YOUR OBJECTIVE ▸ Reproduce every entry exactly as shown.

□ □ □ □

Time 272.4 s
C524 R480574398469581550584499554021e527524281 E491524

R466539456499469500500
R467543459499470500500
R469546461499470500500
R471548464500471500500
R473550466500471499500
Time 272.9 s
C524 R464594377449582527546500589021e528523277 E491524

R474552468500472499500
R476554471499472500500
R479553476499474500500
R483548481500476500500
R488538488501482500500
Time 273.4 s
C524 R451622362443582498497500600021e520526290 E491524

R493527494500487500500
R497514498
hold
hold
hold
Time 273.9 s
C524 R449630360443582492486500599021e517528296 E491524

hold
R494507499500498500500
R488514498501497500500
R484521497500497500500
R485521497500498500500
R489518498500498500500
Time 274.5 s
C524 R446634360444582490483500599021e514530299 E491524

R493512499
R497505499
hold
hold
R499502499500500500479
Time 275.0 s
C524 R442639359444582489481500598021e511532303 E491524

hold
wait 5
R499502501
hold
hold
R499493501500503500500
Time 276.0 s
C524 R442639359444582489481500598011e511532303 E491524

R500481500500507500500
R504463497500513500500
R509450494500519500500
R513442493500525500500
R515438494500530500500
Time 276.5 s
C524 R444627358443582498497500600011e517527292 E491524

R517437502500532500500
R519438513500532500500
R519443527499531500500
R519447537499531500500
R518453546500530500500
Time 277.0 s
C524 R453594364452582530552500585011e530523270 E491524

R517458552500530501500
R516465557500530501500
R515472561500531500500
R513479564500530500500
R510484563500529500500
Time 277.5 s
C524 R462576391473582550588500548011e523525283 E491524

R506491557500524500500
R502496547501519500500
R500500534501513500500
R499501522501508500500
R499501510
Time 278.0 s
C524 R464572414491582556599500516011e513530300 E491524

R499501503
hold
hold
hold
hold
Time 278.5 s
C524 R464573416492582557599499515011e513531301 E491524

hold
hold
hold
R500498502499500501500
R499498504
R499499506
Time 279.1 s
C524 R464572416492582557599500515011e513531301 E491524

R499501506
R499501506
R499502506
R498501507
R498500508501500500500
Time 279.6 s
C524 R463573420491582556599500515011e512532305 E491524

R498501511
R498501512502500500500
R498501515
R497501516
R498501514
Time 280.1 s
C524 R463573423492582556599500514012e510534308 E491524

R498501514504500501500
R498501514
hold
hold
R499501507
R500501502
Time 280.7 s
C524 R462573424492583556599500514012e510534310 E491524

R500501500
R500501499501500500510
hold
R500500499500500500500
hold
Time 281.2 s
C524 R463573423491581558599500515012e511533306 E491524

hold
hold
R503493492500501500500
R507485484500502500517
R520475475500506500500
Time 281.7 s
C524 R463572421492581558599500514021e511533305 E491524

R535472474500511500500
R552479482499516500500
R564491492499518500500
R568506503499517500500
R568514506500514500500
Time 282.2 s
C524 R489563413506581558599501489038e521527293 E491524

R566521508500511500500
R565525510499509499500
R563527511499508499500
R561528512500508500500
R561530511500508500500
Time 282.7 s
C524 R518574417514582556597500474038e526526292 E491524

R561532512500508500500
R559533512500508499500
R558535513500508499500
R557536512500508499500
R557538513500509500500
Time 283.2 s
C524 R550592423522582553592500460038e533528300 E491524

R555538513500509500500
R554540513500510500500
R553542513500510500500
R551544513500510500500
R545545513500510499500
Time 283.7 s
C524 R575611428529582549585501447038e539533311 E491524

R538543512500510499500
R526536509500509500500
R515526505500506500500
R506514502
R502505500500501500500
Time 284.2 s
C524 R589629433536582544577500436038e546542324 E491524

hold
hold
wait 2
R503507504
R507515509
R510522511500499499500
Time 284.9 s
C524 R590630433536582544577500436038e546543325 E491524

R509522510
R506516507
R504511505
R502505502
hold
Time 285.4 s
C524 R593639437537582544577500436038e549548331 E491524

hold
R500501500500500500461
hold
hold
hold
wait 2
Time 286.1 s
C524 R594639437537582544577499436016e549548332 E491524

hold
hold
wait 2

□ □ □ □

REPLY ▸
Time 272.4 s
C524 R480574398469581550584499554021e527524281 E491524

R466539456499469500500
R467543459499470500500
R469546461499470500500
R471548464500471500500
R473550466500471499500
Time 272.9 s
C524 R464594377449582527546500589021e528523277 E491524

R474552468500472499500
R476554471499472500500
R479553476499474500500
R483548481500476500500
R488538488501482500500
Time 273.4 s
C524 R451622362443582498497500600021e520526290 E491524

R493527494500487500500
R497514498
hold
hold
hold
Time 273.9 s
C524 R449630360443582492486500599021e517528296 E491524

hold
R494507499500498500500
R488514498501497500500
R484521497500497500500
R485521497500498500500
R489518498500498500500
Time 274.5 s
C524 R446634360444582490483500599021e514530299 E491524

R493512499
R497505499
hold
hold
R499502499500500500479
Time 275.0 s
C524 R442639359444582489481500598021e511532303 E491524

hold
wait 5
R499502501
hold
hold
R499493501500503500500
Time 276.0 s
C524 R442639359444582489481500598011e511532303 E491524

R500481500500507500500
R504463497500513500500
R509450494500519500500
R513442493500525500500
R515438494500530500500
Time 276.5 s
C524 R444627358443582498497500600011e517527292 E491524

R517437502500532500500
R519438513500532500500
R519443527499531500500
R519447537499531500500
R518453546500530500500
Time 277.0 s
C524 R453594364452582530552500585011e530523270 E491524

R517458552500530501500
R516465557500530501500
R515472561500531500500
R513479564500530500500
R510484563500529500500
Time 277.5 s
C524 R462576391473582550588500548011e523525283 E491524

R506491557500524500500
R502496547501519500500
R500500534501513500500
R499501522501508500500
R499501510
Time 278.0 s
C524 R464572414491582556599500516011e513530300 E491524

R499501503
hold
hold
hold
hold
Time 278.5 s
C524 R464573416492582557599499515011e513531301 E491524

hold
hold
hold
R500498502499500501500
R499498504
R499499506
Time 279.1 s
C524 R464572416492582557599500515011e513531301 E491524

R499501506
R499501506
R499502506
R498501507
R498500508501500500500
Time 279.6 s
C524 R463573420491582556599500515011e512532305 E491524

R498501511
R498501512502500500500
R498501515
R497501516
R498501514
Time 280.1 s
C524 R463573423492582556599500514012e510534308 E491524

R498501514504500501500
R498501514
hold
hold
R499501507
R500501502
Time 280.7 s
C524 R462573424492583556599500514012e510534310 E491524

R500501500
R500501499501500500510
hold
R500500499500500500500
hold
Time 281.2 s
C524 R463573423491581558599500515012e511533306 E491524

hold
hold
R503493492500501500500
R507485484500502500517
R520475475500506500500
Time 281.7 s
C524 R463572421492581558599500514021e511533305 E491524

R535472474500511500500
R552479482499516500500
R564491492499518500500
R568506503499517500500
R568514506500514500500
Time 282.2 s
C524 R489563413506581558599501489038e521527293 E491524

R566521508500511500500
R565525510499509499500
R563527511499508499500
R561528512500508500500
R561530511500508500500
Time 282.7 s
C524 R518574417514582556597500474038e526526292 E491524

R561532512500508500500
R559533512500508499500
R558535513500508499500
R557536512500508499500
R557538513500509500500
Time 283.2 s
C524 R550592423522582553592500460038e533528300 E491524

R555538513500509500500
R554540513500510500500
R553542513500510500500
R551544513500510500500
R545545513500510499500
Time 283.7 s
C524 R575611428529582549585501447038e539533311 E491524

R538543512500510499500
R526536509500509500500
R515526505500506500500
R506514502
R502505500500501500500
Time 284.2 s
C524 R589629433536582544577500436038e546542324 E491524

hold
hold
wait 2
R503507504
R507515509
R510522511500499499500
Time 284.9 s
C524 R590630433536582544577500436038e546543325 E491524

R509522510
R506516507
R504511505
R502505502
hold
Time 285.4 s
C524 R593639437537582544577500436038e549548331 E491524

hold
R500501500500500500461
hold
hold
hold
wait 2
Time 286.1 s
C524 R594639437537582544577499436016e549548332 E491524

hold
hold
wait 2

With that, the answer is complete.